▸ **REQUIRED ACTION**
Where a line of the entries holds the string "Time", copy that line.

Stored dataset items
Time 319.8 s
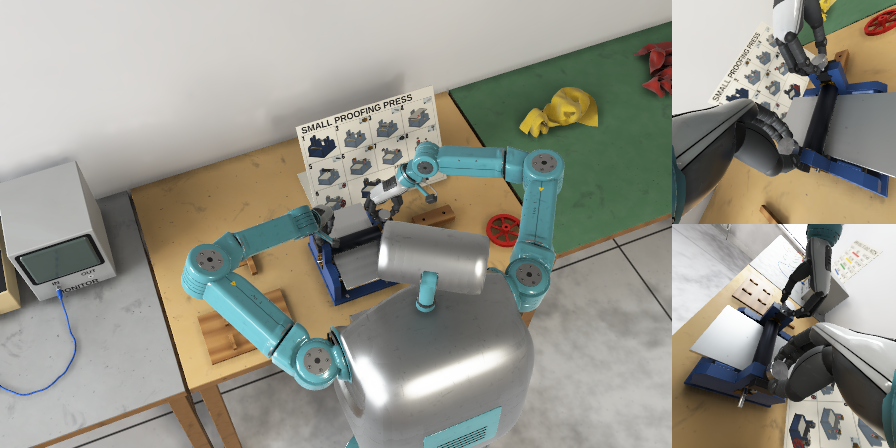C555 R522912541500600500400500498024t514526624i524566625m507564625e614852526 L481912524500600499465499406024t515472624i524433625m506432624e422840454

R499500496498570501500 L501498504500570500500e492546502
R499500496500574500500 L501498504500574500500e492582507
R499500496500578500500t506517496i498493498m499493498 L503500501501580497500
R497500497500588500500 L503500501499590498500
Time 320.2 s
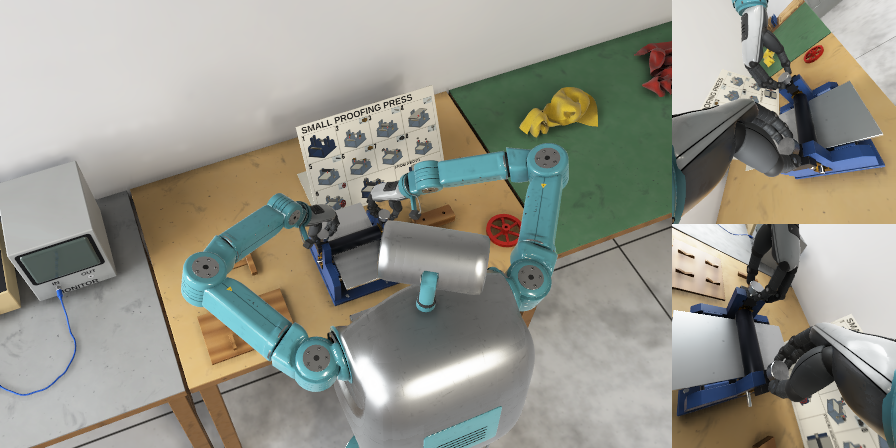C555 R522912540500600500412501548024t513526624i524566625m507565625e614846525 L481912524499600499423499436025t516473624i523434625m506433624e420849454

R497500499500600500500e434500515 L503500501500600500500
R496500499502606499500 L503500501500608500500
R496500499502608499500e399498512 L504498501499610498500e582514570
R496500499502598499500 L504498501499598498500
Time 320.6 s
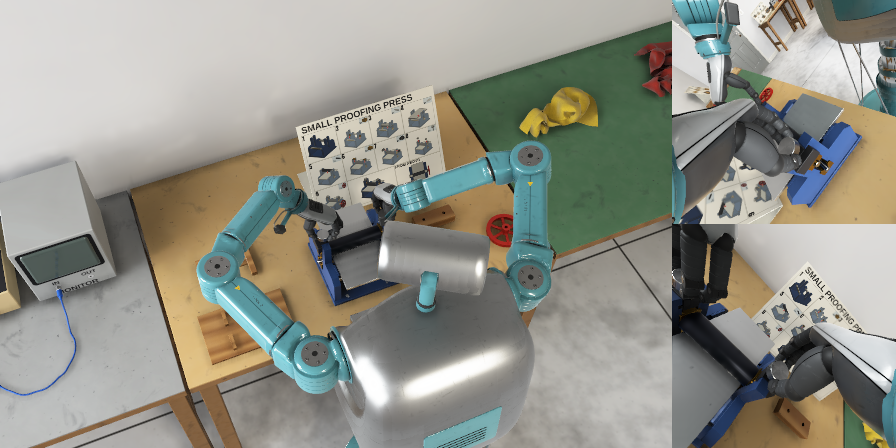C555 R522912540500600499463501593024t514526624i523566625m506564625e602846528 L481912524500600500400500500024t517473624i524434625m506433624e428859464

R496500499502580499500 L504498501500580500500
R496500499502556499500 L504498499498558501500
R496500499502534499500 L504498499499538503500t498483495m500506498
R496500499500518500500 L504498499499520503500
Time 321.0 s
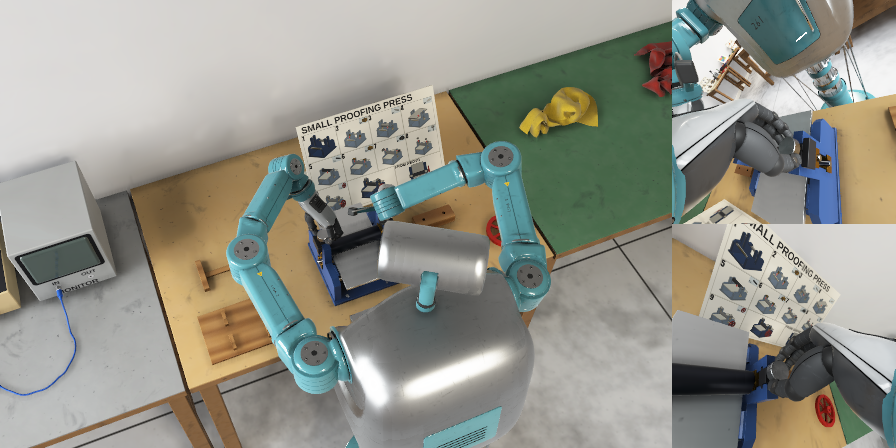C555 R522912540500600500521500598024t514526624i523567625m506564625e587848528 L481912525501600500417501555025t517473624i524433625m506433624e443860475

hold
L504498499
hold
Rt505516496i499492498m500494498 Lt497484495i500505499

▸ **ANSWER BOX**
Time 319.8 s
Time 320.2 s
Time 320.6 s
Time 321.0 s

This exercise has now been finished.